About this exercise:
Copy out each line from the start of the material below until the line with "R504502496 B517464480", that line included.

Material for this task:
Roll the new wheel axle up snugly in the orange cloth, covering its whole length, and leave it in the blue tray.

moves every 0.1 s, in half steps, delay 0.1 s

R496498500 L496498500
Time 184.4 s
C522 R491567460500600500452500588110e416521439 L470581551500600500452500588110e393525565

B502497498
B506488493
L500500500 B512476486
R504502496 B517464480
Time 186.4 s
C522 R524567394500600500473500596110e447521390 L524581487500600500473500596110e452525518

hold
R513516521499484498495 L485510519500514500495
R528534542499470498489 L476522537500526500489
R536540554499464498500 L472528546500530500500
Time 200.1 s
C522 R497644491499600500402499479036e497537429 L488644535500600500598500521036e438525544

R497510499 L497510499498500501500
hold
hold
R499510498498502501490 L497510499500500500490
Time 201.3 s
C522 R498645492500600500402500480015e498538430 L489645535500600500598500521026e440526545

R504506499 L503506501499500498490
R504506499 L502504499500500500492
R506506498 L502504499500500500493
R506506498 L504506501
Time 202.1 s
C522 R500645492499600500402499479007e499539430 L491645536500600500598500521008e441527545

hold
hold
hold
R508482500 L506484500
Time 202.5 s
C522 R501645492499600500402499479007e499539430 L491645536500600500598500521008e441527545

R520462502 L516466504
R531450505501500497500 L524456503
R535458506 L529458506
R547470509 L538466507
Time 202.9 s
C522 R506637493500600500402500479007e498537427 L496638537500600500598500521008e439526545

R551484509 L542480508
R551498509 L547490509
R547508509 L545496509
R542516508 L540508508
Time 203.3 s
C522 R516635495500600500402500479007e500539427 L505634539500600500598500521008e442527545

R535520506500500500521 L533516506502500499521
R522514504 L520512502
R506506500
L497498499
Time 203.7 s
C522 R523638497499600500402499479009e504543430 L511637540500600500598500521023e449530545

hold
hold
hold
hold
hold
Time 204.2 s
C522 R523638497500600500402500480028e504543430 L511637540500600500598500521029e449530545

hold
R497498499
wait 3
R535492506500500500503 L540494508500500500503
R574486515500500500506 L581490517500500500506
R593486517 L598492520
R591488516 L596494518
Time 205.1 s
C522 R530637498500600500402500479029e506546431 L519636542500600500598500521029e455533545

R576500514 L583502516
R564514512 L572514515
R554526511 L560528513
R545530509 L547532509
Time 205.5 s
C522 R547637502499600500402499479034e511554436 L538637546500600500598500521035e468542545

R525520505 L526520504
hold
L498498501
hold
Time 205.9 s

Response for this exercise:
Roll the new wheel axle up snugly in the orange cloth, covering its whole length, and leave it in the blue tray.

moves every 0.1 s, in half steps, delay 0.1 s

R496498500 L496498500
Time 184.4 s
C522 R491567460500600500452500588110e416521439 L470581551500600500452500588110e393525565

B502497498
B506488493
L500500500 B512476486
R504502496 B517464480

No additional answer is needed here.